Tenía manos delgadas y fuertes pero tímidas; siempre me pareció que le daban vergüenza.

Anna era de Bohemia, y estaba enamorada del Ingeniero. El Ingeniero era el gerente de la fábrica donde trabajaba el padre de Anna. Anna había tenido un bebé con el Ingeniero.

El Ingeniero se había casado y le había dado plata a Anna para el bebé y para el viaje. Así es como Anna había llegado a ser mesera en esa pequeña ciudad.

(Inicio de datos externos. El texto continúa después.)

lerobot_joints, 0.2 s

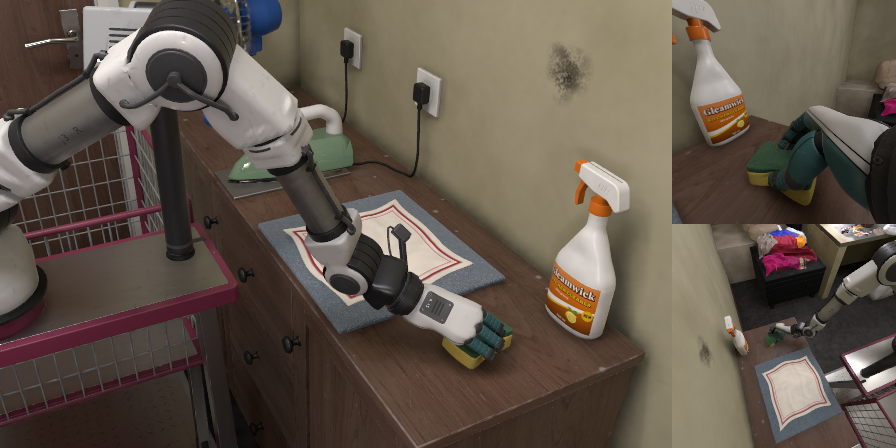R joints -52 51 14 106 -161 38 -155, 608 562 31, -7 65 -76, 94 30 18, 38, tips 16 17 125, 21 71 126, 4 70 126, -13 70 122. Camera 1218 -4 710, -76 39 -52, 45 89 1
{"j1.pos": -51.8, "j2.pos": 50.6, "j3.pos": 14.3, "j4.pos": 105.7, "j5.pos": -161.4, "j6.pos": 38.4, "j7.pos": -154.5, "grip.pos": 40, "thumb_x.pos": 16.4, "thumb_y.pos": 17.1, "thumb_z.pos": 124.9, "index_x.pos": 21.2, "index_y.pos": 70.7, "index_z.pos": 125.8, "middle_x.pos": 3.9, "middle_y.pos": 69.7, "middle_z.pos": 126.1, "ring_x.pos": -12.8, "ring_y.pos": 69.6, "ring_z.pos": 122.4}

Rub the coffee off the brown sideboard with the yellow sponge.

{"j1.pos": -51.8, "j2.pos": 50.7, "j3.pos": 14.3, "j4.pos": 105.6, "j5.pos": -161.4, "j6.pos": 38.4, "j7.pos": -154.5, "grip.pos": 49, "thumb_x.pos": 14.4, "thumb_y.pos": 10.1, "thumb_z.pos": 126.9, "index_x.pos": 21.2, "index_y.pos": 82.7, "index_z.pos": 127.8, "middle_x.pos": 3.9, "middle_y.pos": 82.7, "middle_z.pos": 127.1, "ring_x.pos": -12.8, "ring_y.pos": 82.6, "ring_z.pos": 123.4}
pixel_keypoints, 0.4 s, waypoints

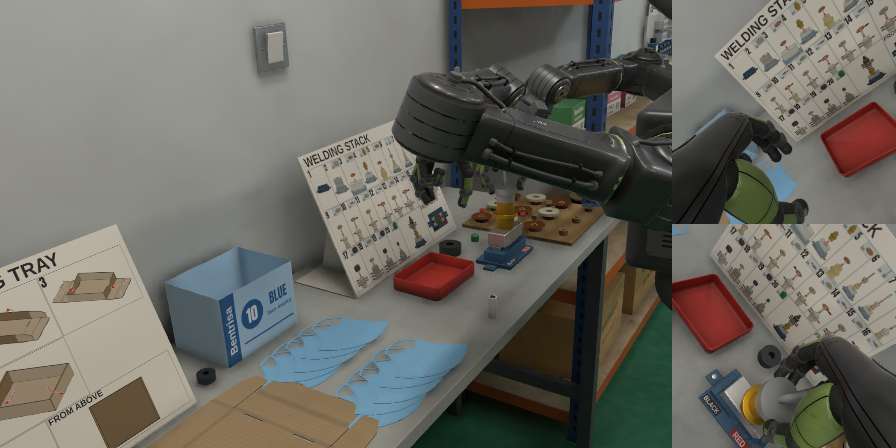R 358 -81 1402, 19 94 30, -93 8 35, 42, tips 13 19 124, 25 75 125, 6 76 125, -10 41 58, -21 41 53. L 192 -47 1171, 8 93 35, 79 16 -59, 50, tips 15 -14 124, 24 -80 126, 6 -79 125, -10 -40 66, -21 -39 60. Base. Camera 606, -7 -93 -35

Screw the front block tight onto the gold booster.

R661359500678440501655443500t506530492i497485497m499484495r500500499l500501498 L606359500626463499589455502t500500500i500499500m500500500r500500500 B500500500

Una vez, entré por accidente a la habitación de Anna y vi una fotografía de su bebé. Era un bebé lindo; se agarraba del aire con puños gorditos y mamaba el mundo con ojos grandes.

Anna estaba reticente, y me contó su historia en pocas palabras.

A mí no me gustaba ese tipo de ingenieros, y estaba enamorado de Anna.

—¿Todavía lo ama? —le pregunté a Anna.

—¡Sí! —dijo ella. Fue tan seca y lo dijo con tanta naturalidad que podría haber sido una charla de negocios.

En la pequeña ciudad, había un cine. El dueño era un comerciante de telas judío. Había fundado un cine porque era eficiente y le gustaba estar ocupado; le dolía no tener nada para hacer durante todo un domingo. Así que vendía telas los días de semana, y los domingos se dedicaba al cine.

Fui a ese cine con Anna.

En la ciudad, había una biblioteca. El muchacho que la atendía y limpiaba el polvo cuando no había nadie era pálido, románticamente pálido y flaco, como un poeta resucitado, y tenía una llamarada de pelo rubio amarillento que le caía, centelleante, de la cabeza. Siempre estaba subido a una escalera de pintor; paseaba de acá para allá por detrás del mostrador con la escalera; sabía usarla a la perfección, mucho mejor que cualquier pintor. Como si hubiera aprendido a caminar nada más que sobre escaleras de pintor. Además, el sector de la biblioteca con servicio de préstamos tenía libros viejos y buenos, así que fui con Anna a la biblioteca de préstamos.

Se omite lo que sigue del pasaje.